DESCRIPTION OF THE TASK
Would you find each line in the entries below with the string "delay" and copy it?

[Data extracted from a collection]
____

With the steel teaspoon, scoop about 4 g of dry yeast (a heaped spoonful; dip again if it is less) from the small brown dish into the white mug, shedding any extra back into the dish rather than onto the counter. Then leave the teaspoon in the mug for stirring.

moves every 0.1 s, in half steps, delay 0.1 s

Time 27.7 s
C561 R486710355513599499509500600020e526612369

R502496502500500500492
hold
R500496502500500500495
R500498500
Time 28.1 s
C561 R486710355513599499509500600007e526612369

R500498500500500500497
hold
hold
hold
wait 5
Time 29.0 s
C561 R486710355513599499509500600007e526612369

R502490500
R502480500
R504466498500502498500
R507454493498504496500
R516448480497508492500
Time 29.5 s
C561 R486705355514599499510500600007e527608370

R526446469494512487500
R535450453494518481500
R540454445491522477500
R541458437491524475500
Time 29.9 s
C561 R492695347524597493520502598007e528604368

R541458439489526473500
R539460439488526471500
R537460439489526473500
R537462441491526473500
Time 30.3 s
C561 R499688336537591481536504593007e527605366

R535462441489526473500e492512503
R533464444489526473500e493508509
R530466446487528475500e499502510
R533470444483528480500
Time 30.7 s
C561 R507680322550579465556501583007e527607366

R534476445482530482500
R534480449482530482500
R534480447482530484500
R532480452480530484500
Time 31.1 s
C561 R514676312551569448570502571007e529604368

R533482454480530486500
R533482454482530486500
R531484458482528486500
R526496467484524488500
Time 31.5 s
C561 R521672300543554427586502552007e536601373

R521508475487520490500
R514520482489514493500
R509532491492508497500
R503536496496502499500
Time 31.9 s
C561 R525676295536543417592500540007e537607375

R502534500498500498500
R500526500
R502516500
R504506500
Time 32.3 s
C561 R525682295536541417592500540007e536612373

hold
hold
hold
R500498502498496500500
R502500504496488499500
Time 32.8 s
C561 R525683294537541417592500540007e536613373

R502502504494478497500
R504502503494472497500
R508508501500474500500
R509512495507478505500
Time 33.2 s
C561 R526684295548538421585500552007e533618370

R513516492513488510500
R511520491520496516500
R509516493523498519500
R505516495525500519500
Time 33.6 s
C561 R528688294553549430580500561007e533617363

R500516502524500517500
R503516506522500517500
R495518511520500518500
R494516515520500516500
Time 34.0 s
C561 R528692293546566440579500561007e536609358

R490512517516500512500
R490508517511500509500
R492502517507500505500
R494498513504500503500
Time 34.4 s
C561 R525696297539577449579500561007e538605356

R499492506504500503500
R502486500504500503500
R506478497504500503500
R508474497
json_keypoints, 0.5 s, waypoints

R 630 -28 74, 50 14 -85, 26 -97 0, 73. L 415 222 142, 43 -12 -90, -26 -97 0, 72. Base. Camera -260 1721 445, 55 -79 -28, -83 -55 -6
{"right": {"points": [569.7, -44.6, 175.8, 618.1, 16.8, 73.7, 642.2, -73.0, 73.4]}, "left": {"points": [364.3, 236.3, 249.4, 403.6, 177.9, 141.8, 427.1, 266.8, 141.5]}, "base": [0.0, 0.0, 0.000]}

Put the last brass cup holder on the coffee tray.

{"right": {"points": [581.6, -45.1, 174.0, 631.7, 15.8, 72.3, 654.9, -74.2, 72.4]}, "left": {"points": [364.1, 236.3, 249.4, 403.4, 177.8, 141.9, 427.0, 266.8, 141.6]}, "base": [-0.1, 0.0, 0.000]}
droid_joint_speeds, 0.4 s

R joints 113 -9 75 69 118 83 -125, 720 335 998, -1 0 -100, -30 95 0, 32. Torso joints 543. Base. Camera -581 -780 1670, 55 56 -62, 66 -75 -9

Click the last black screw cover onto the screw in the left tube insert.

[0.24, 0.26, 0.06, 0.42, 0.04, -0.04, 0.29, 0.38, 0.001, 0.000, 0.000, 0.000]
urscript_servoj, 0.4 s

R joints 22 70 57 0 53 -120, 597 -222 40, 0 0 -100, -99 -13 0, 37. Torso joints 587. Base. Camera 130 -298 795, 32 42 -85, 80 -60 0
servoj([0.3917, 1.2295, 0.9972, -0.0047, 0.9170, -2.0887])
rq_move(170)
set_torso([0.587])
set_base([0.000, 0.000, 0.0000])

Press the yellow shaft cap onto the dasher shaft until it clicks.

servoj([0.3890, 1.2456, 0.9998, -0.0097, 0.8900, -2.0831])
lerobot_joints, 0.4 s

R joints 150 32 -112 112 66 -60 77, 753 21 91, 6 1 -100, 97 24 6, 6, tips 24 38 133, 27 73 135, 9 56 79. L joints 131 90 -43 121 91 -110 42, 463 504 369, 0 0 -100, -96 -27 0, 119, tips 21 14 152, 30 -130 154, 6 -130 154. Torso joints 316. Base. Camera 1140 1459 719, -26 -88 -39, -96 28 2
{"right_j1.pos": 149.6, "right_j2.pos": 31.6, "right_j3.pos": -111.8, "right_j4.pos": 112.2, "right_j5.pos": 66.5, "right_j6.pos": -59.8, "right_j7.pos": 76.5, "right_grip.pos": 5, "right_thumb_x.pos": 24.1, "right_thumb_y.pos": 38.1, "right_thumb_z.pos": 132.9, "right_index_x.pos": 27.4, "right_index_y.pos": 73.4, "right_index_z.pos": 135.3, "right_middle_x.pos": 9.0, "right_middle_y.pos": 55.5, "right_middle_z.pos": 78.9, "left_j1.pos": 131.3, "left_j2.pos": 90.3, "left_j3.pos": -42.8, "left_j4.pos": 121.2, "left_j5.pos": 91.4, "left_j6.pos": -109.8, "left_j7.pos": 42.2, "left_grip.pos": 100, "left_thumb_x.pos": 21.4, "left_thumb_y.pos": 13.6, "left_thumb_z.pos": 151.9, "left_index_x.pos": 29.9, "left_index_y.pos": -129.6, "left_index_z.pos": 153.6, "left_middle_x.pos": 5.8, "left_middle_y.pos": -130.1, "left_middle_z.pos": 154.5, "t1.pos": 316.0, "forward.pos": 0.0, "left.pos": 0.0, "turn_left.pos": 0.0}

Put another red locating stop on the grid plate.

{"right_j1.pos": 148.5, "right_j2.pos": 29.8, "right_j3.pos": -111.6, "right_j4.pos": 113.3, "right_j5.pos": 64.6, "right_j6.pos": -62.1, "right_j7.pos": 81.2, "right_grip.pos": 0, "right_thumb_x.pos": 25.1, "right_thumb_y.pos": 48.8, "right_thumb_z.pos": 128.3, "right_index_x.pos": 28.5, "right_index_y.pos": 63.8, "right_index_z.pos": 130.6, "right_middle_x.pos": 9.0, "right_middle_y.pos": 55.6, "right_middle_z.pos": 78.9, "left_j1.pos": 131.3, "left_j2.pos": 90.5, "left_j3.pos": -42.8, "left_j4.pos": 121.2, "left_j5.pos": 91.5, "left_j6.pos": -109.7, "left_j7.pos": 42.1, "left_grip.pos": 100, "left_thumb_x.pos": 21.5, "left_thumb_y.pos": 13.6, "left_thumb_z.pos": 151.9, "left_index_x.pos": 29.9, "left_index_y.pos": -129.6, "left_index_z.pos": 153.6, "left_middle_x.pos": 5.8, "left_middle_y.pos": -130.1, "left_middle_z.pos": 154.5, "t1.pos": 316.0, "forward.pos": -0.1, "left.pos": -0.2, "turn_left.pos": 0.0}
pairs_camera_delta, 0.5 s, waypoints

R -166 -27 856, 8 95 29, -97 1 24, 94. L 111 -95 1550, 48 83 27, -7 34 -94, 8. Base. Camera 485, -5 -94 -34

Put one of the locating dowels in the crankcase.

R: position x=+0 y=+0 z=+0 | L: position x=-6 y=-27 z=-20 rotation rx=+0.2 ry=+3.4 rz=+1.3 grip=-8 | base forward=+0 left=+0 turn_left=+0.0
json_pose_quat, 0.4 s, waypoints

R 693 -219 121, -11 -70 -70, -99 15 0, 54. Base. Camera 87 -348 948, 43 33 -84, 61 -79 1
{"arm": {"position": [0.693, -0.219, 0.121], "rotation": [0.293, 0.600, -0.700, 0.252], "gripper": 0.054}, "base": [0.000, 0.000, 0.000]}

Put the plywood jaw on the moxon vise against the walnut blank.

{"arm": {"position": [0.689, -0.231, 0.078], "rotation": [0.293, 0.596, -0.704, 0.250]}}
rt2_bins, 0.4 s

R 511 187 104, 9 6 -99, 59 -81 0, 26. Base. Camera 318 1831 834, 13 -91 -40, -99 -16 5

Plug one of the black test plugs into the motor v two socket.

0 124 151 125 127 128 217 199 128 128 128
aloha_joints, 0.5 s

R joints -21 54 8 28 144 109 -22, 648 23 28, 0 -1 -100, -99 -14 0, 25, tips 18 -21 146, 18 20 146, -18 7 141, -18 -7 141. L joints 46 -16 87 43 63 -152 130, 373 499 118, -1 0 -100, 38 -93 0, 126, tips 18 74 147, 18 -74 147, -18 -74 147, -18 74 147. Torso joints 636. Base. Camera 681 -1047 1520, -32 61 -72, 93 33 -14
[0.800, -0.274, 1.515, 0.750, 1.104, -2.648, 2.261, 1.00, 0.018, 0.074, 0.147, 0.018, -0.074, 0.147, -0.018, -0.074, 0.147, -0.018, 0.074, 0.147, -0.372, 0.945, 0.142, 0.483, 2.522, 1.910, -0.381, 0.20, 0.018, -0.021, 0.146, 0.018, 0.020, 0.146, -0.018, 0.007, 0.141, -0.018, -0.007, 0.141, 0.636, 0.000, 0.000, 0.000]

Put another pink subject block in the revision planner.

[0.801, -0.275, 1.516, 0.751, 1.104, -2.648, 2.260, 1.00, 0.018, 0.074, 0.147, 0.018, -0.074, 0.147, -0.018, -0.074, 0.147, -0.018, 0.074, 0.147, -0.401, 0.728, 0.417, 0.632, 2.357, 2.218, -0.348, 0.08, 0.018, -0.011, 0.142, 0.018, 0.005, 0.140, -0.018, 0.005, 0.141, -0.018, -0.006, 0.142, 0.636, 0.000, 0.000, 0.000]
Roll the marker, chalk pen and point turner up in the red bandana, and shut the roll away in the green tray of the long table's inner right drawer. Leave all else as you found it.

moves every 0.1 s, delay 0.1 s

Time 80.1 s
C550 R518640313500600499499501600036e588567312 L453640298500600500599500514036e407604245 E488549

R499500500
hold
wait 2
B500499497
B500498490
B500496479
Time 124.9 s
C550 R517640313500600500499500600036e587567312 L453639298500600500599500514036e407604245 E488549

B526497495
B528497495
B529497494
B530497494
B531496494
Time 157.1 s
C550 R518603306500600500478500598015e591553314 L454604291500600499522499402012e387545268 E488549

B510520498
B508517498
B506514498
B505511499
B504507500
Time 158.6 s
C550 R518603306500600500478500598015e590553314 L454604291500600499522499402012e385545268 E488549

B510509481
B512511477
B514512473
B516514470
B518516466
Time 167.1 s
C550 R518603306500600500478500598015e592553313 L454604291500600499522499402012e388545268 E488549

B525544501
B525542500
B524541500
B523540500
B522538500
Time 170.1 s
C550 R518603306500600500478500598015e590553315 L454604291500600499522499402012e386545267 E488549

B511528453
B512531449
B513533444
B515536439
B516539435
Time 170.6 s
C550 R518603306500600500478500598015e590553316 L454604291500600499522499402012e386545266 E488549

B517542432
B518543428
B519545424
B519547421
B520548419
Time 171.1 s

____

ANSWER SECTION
moves every 0.1 s, in half steps, delay 0.1 s
moves every 0.1 s, delay 0.1 s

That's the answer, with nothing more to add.